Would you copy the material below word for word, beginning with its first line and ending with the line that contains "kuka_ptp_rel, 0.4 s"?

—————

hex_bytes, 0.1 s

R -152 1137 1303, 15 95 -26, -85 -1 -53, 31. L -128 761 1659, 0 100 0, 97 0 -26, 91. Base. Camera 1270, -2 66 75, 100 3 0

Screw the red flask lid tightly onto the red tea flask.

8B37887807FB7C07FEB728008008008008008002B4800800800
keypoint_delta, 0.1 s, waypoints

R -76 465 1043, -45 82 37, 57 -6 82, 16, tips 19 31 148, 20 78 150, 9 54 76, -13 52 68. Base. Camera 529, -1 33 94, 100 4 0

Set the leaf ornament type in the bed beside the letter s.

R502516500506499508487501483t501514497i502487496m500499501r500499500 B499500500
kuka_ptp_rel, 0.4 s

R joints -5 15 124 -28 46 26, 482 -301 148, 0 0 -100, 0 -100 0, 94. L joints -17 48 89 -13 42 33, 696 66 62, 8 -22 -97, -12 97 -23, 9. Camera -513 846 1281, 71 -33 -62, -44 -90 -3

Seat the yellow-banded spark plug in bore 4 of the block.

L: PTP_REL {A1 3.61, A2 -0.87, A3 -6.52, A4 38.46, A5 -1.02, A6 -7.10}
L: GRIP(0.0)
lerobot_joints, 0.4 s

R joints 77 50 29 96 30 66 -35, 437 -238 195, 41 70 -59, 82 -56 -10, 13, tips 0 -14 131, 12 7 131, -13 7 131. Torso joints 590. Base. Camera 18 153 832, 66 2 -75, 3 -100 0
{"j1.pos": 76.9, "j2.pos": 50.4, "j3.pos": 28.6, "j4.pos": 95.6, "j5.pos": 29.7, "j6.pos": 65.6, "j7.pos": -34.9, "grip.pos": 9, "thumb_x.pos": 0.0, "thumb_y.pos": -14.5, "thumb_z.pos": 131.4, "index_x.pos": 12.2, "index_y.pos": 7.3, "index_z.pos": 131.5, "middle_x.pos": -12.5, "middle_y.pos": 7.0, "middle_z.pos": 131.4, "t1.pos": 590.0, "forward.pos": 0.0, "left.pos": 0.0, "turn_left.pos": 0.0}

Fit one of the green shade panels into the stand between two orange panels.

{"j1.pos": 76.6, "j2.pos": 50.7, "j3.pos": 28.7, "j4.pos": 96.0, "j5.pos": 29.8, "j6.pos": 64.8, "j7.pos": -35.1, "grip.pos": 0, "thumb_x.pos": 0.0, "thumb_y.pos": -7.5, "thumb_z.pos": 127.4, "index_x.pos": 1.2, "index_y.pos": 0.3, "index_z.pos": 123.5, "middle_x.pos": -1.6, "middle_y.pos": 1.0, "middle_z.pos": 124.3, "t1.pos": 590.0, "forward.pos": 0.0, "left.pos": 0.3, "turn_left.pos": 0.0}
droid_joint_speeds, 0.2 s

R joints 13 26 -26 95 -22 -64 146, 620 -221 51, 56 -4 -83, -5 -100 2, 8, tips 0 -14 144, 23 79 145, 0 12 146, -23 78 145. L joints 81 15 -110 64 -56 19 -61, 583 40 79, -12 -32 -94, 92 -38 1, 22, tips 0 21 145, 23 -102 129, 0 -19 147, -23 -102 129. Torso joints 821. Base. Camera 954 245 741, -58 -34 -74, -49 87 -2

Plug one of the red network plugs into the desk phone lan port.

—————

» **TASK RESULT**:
hex_bytes, 0.1 s

R -152 1137 1303, 15 95 -26, -85 -1 -53, 31. L -128 761 1659, 0 100 0, 97 0 -26, 91. Base. Camera 1270, -2 66 75, 100 3 0

Screw the red flask lid tightly onto the red tea flask.

8B37887807FB7C07FEB728008008008008008002B4800800800
keypoint_delta, 0.1 s, waypoints

R -76 465 1043, -45 82 37, 57 -6 82, 16, tips 19 31 148, 20 78 150, 9 54 76, -13 52 68. Base. Camera 529, -1 33 94, 100 4 0

Set the leaf ornament type in the bed beside the letter s.

R502516500506499508487501483t501514497i502487496m500499501r500499500 B499500500
kuka_ptp_rel, 0.4 s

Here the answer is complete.